We’re approaching the end of the tax year and we thought it would be useful to recap on the Swiss Pension System so you can determine whether you can save on Swiss taxes this year. If you want to save on your 2018 taxes, generous 2nd and 3rd Pillar tax benefits are only available on contributions received by 31 December.
1st Pillar Scheme
Everyone who lives and works in Switzerland makes compulsory social security contributions to AVH/AVS, the 1st Pillar scheme. This was designed to at least cover basic living expenses on retirement. In order to receive the full Swiss state pension, you need to contribute for 44 years. Dependent on this and on earnings, the maximum is CHF 28,200 per year. For example 20 years of contributions would equal 20/44 x CHF 28,200 = CHF 12,800 per year at age 64 for women and at age 65 for men. A pension may be paid after one year’s worth of contributions. In reality, many expats will not receive a full state pension simply because they have not worked for long enough in Switzerland.
The 2nd Pillar
This is the Company Occupational Pension scheme, which is compulsory. Contributions are dependent on age and salary and are split 50/50 between the employer and employee. The pension fund is divided between mandatory and non-mandatory portions and each is treated differently. There are opportunities to buy back years and the full amount is tax deductible for that year. If someone changes jobs the pension must move to an arrangement with the new employer or to a personal vested account.

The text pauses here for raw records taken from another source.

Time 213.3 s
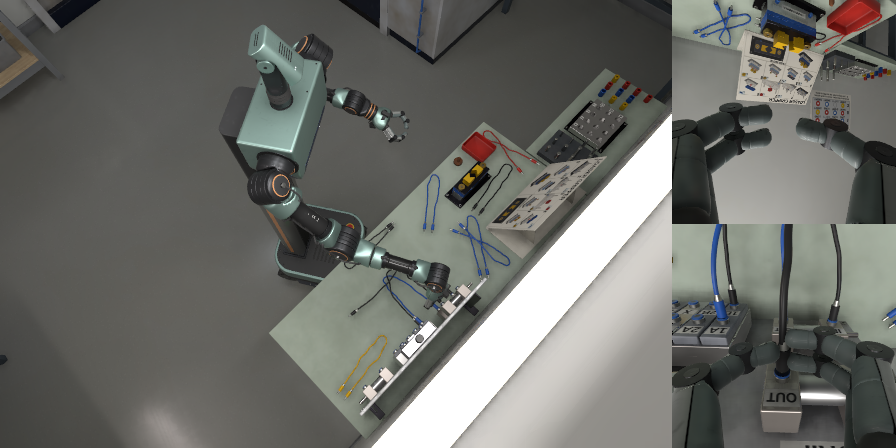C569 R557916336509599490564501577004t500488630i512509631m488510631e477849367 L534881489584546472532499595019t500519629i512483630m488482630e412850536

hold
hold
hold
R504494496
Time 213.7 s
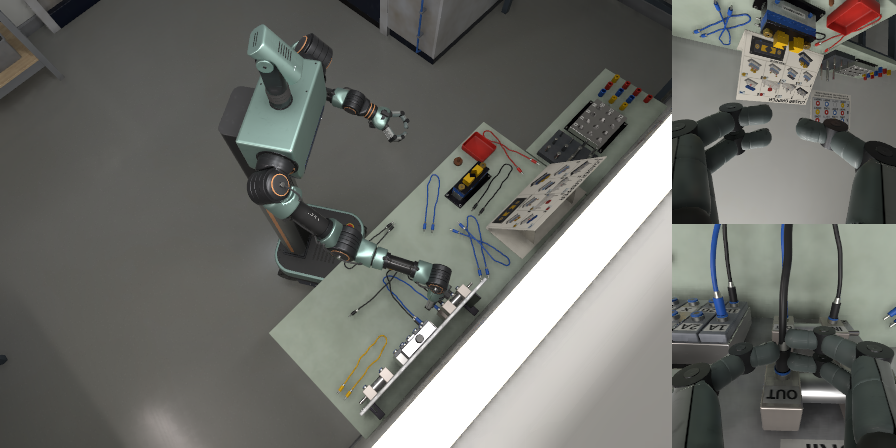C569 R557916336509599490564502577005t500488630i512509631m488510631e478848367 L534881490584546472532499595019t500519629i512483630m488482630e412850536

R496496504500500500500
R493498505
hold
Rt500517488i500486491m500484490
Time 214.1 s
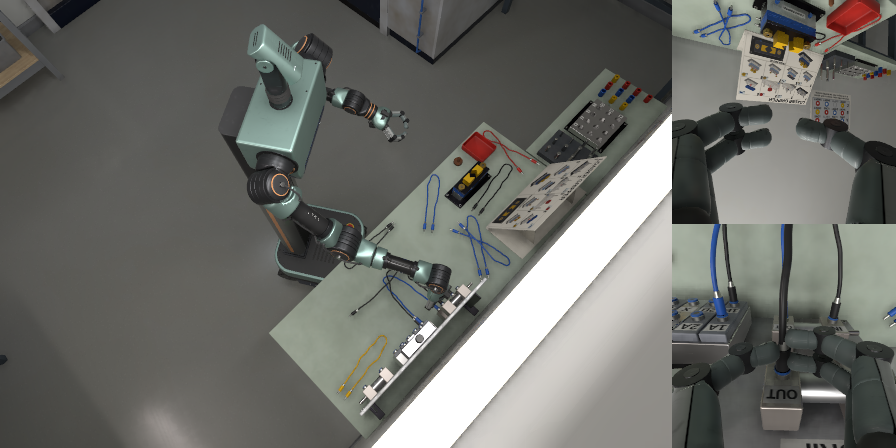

If changing jobs or leaving Switzerland a Personal Vested Account can have advantages.
3rd Pillar account
It was intended that the combination of the 1st and 2nd Pillar would provide 60% of a retirees salary, however in many cases people fall far short. In order to close the gap, generous tax incentives are offered to invest in a personal 3rd Pillar account. The 3rd Pillar has two parts, 3a and 3b.
If an employed person contributes up to CHF 6,768 per year in the 3a Pillar, the amount invested would provide a tax deduction, dependent on salary and canton, of around CHF 2,000. If self-declaring, this can be deducted immediately, or if tax is deducted at source, a form can be completed to reclaim from the canton. What is less well known is that the self-employed can contribute up to CHF 33,840 per year, dependent on income. Contributions can be made via a bank or an insurance company. With interest rates still very low an insurance company can provide attractive benefits such as:
- Participation in an index for growth, that may be guaranteed
- Guaranteed payout on maturity
- Guaranteed death benefit – valuable for a family
- Exempt from withholding tax or wealth tax during the term
- Disability cover and premium waiver
- May be pledged for property purchase and possibly a favourable mortgage rate
- Entitlements are protected by tied assets set aside by law
The 3b has no contribution limits, however tax relief is only available to residents of the Cantons of Geneva and Fribourg. This is a flexible savings with a tax deduction at the marginal rate of CHF 2,200 for a single person, CHF 3,300 if married, plus CHF 900 per child up to a maximum of 3 children (a maximum of CHF 6,000). The benefit is available to those filing a tax return, or married to a person filing a tax return.